Die Einwohnerzahl Deutschlands bleibt seit längerer Zeit in etwa gleich. Die Lohnentwicklung ist die schlechteste in der EU (war teilweise sogar im Minus-Bereich). Die Arbeitslosenzahlen müssen geschönt werden, damit man das Ausmaß der Arbeitslosigkeit verbergen kann. Niedriglohn ist für weite Teile der Bevölkerung Alltag.

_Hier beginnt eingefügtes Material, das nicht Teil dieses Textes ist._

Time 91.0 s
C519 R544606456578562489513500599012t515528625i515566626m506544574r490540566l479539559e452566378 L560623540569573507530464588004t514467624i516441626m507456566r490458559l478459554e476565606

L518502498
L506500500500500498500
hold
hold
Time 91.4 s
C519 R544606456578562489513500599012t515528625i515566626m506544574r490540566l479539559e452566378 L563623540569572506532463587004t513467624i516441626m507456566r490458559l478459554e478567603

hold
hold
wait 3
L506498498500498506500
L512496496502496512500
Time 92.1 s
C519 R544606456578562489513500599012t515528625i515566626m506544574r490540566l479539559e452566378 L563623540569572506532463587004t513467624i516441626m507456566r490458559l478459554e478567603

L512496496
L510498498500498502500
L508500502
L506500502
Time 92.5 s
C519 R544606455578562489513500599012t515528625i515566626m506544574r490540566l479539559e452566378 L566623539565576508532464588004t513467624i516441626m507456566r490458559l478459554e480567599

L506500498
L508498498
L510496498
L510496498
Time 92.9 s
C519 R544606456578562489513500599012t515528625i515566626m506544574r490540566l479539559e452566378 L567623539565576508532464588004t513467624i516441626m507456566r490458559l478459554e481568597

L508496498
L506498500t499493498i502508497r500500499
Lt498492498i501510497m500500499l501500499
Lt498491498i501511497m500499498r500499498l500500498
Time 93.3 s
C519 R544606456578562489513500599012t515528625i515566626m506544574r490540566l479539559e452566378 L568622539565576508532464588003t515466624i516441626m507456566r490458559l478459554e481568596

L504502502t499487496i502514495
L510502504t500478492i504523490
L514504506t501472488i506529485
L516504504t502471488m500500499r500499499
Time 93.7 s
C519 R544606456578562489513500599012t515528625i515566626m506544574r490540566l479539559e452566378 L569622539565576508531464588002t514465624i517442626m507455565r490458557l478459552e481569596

Was wird wohl passieren wenn das Heer der Niedriglöhner in Rente geht? Die staatliche Rente wird nicht ausreichen und mit einem Lohn von unter 1500€ netto ist private Altersvorsorge schwierig zu gewährleisten. Also wird der Staat Menschen bezahlen müssen, die nie genug einzahlten. Der Staat vernichtet durch diese Mentalität seine eigene Grundlage, da die Kaufkraft erheblich vermindert wird. Denn die späteren Arbeitnehmer müssen dies bezahlen. Was wiederrum deren Kaufkraft mindert.

Ich wüsste nicht wie sich dabei der Mittelstand behaupten könnte. In der Masse wird es langfristig nur noch "Arme" und "Reiche" geben.

http://www.focus.de/...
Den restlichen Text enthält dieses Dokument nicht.